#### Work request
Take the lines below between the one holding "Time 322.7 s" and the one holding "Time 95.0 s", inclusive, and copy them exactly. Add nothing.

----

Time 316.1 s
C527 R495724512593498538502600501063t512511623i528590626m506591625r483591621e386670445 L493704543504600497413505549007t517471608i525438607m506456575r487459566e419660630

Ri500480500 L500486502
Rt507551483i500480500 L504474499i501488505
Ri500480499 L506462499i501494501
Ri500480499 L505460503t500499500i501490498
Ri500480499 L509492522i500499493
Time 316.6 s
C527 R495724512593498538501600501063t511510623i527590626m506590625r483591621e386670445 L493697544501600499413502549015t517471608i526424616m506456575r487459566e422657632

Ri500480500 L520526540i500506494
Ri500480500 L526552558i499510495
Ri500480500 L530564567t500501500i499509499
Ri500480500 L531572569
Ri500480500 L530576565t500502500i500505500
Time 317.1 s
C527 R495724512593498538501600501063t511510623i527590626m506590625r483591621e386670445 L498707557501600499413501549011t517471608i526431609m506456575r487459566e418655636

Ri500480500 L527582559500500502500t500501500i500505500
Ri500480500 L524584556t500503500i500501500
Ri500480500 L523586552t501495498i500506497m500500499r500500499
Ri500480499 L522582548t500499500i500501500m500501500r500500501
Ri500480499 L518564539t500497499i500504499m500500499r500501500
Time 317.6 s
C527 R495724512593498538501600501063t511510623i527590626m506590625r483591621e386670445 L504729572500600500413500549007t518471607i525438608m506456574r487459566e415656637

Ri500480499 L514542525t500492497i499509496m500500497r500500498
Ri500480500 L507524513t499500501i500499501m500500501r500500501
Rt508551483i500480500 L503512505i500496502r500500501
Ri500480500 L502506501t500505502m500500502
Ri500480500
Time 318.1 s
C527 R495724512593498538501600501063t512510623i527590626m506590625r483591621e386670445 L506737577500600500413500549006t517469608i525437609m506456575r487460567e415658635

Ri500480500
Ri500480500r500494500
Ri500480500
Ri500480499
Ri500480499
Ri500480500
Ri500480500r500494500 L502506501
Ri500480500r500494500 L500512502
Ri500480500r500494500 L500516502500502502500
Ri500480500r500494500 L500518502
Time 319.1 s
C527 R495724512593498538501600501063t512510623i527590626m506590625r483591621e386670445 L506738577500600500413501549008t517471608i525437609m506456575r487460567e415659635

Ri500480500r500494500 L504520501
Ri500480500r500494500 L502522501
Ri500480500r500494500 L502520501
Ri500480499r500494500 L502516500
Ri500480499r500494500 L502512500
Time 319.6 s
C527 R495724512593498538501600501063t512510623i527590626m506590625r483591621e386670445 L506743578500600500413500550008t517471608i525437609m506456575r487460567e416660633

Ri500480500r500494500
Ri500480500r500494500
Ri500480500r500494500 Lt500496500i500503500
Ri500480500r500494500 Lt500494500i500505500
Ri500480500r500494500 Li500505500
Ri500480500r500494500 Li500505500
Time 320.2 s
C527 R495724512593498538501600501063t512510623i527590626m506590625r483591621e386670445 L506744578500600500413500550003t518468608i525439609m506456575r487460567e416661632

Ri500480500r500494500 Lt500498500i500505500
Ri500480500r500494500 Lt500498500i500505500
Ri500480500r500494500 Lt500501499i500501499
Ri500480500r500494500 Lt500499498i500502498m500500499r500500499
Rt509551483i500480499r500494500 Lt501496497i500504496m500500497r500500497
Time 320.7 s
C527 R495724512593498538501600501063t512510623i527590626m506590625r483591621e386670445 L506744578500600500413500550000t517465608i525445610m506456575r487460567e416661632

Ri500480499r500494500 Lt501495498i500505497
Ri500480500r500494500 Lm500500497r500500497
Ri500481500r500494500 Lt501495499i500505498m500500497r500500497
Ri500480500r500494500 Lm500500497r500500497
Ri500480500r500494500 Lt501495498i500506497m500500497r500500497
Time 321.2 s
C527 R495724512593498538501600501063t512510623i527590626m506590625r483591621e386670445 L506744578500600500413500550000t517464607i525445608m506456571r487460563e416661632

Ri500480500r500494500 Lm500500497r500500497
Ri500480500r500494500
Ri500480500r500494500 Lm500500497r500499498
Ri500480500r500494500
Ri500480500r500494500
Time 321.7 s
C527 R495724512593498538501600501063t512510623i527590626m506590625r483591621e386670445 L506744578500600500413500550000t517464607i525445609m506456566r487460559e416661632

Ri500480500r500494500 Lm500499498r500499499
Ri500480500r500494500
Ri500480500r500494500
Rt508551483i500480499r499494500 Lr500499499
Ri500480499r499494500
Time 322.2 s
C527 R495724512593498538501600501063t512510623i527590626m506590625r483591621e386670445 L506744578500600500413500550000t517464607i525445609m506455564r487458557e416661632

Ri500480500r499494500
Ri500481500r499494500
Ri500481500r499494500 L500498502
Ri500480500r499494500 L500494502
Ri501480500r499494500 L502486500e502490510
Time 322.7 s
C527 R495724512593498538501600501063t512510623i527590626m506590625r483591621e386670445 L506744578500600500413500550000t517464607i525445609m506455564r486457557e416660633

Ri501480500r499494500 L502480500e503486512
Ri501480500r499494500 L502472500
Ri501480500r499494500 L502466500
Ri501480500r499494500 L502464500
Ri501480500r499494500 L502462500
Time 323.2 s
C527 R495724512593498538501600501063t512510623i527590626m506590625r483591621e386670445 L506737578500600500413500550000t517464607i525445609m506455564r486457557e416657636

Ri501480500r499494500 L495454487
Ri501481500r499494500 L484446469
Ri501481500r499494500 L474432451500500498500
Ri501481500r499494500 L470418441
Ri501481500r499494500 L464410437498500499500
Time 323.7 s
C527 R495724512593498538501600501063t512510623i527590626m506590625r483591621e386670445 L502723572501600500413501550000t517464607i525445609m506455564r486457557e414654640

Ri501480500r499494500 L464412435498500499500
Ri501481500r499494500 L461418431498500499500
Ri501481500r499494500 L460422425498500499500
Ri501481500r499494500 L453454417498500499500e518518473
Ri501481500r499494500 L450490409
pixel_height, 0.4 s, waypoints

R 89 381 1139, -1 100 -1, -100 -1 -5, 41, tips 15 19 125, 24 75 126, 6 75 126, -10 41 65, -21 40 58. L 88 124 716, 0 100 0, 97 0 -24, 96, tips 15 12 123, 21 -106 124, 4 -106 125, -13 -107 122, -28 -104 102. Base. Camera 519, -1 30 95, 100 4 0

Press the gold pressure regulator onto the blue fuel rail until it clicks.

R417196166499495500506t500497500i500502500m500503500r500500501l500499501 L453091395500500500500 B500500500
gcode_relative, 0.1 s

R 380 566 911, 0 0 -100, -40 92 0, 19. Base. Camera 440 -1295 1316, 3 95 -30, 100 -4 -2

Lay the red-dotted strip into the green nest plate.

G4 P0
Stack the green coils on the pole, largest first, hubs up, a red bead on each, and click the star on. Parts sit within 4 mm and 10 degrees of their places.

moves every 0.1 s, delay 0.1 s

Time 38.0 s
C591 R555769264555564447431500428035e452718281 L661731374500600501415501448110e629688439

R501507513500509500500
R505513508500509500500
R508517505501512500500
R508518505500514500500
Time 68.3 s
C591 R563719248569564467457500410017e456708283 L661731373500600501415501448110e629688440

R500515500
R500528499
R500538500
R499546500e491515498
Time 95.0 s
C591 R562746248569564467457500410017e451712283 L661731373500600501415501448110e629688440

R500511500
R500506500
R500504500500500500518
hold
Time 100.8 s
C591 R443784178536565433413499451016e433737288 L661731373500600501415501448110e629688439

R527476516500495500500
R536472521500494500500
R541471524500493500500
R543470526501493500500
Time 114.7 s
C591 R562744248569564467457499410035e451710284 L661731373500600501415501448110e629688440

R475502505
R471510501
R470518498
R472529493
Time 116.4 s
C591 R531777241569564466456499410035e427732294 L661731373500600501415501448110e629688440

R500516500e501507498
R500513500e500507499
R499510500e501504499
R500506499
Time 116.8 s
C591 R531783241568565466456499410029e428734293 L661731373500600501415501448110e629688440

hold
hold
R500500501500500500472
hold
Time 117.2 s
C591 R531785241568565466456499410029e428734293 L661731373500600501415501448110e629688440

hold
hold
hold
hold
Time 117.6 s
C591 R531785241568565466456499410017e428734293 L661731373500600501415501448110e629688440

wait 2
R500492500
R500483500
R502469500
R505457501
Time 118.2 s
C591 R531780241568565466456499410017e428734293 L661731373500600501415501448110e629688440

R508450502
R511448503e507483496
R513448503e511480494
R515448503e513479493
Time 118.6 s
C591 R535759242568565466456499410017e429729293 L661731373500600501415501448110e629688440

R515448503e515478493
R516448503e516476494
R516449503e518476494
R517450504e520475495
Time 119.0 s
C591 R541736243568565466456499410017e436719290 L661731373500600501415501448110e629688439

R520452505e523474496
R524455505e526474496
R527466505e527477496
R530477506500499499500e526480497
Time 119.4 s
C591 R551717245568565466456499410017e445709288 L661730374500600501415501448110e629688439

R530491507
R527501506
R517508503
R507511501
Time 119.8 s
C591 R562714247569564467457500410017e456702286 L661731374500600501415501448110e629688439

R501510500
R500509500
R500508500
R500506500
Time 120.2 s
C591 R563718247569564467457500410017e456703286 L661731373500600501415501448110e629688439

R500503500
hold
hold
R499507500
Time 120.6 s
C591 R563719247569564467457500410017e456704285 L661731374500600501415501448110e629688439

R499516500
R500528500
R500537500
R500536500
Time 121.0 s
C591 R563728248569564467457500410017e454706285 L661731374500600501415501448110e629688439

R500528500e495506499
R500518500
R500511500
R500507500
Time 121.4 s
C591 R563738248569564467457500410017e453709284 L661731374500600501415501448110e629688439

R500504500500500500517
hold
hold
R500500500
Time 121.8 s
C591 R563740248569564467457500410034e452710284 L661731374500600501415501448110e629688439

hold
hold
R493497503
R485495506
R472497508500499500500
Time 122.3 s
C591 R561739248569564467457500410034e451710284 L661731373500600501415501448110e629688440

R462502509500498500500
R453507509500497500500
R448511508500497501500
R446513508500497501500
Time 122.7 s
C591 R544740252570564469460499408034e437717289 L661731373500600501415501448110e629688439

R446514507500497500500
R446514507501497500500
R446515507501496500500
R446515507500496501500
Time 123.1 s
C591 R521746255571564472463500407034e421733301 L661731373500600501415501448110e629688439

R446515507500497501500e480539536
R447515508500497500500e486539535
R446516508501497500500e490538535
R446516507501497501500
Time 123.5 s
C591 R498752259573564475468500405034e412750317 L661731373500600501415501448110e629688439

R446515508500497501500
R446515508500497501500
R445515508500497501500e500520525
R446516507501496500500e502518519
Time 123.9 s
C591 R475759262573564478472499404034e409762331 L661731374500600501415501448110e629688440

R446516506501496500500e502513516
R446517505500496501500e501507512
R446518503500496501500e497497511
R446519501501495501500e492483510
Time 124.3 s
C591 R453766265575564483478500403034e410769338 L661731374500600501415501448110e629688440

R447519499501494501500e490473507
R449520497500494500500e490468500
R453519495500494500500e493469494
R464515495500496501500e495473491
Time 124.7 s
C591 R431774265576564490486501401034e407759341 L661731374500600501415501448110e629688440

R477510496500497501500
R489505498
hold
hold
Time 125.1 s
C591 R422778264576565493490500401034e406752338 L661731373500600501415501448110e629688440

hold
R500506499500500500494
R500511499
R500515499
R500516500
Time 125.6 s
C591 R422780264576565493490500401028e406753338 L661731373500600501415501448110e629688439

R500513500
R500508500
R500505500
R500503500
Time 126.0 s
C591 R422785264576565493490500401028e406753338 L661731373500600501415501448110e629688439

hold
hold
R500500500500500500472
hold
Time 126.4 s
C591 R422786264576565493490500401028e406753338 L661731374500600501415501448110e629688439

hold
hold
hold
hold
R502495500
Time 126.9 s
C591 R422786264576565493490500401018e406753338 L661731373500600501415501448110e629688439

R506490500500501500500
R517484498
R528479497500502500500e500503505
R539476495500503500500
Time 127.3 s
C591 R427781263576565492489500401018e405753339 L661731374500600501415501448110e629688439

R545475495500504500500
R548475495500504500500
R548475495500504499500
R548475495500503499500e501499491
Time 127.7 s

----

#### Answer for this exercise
Time 322.7 s
C527 R495724512593498538501600501063t512510623i527590626m506590625r483591621e386670445 L506744578500600500413500550000t517464607i525445609m506455564r486457557e416660633

Ri501480500r499494500 L502480500e503486512
Ri501480500r499494500 L502472500
Ri501480500r499494500 L502466500
Ri501480500r499494500 L502464500
Ri501480500r499494500 L502462500
Time 323.2 s
C527 R495724512593498538501600501063t512510623i527590626m506590625r483591621e386670445 L506737578500600500413500550000t517464607i525445609m506455564r486457557e416657636

Ri501480500r499494500 L495454487
Ri501481500r499494500 L484446469
Ri501481500r499494500 L474432451500500498500
Ri501481500r499494500 L470418441
Ri501481500r499494500 L464410437498500499500
Time 323.7 s
C527 R495724512593498538501600501063t512510623i527590626m506590625r483591621e386670445 L502723572501600500413501550000t517464607i525445609m506455564r486457557e414654640

Ri501480500r499494500 L464412435498500499500
Ri501481500r499494500 L461418431498500499500
Ri501481500r499494500 L460422425498500499500
Ri501481500r499494500 L453454417498500499500e518518473
Ri501481500r499494500 L450490409
pixel_height, 0.4 s, waypoints

R 89 381 1139, -1 100 -1, -100 -1 -5, 41, tips 15 19 125, 24 75 126, 6 75 126, -10 41 65, -21 40 58. L 88 124 716, 0 100 0, 97 0 -24, 96, tips 15 12 123, 21 -106 124, 4 -106 125, -13 -107 122, -28 -104 102. Base. Camera 519, -1 30 95, 100 4 0

Press the gold pressure regulator onto the blue fuel rail until it clicks.

R417196166499495500506t500497500i500502500m500503500r500500501l500499501 L453091395500500500500 B500500500
gcode_relative, 0.1 s

R 380 566 911, 0 0 -100, -40 92 0, 19. Base. Camera 440 -1295 1316, 3 95 -30, 100 -4 -2

Lay the red-dotted strip into the green nest plate.

G4 P0
Stack the green coils on the pole, largest first, hubs up, a red bead on each, and click the star on. Parts sit within 4 mm and 10 degrees of their places.

moves every 0.1 s, delay 0.1 s

Time 38.0 s
C591 R555769264555564447431500428035e452718281 L661731374500600501415501448110e629688439

R501507513500509500500
R505513508500509500500
R508517505501512500500
R508518505500514500500
Time 68.3 s
C591 R563719248569564467457500410017e456708283 L661731373500600501415501448110e629688440

R500515500
R500528499
R500538500
R499546500e491515498
Time 95.0 s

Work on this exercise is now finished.